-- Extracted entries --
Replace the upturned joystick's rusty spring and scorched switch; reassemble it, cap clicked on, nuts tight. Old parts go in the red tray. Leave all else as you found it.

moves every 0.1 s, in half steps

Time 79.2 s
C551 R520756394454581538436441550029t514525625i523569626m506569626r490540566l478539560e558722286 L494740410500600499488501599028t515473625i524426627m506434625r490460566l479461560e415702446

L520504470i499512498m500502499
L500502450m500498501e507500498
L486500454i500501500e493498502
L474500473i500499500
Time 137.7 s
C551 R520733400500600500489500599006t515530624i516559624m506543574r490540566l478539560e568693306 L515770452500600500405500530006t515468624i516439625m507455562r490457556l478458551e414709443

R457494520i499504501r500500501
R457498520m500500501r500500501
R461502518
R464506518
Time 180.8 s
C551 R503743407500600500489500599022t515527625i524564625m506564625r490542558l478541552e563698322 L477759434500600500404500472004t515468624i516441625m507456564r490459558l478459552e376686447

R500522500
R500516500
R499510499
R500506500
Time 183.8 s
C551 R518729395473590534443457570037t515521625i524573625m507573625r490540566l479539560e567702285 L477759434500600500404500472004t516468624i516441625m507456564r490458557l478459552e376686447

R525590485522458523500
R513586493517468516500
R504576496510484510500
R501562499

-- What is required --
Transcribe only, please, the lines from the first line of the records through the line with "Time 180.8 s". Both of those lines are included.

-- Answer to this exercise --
Replace the upturned joystick's rusty spring and scorched switch; reassemble it, cap clicked on, nuts tight. Old parts go in the red tray. Leave all else as you found it.

moves every 0.1 s, in half steps

Time 79.2 s
C551 R520756394454581538436441550029t514525625i523569626m506569626r490540566l478539560e558722286 L494740410500600499488501599028t515473625i524426627m506434625r490460566l479461560e415702446

L520504470i499512498m500502499
L500502450m500498501e507500498
L486500454i500501500e493498502
L474500473i500499500
Time 137.7 s
C551 R520733400500600500489500599006t515530624i516559624m506543574r490540566l478539560e568693306 L515770452500600500405500530006t515468624i516439625m507455562r490457556l478458551e414709443

R457494520i499504501r500500501
R457498520m500500501r500500501
R461502518
R464506518
Time 180.8 s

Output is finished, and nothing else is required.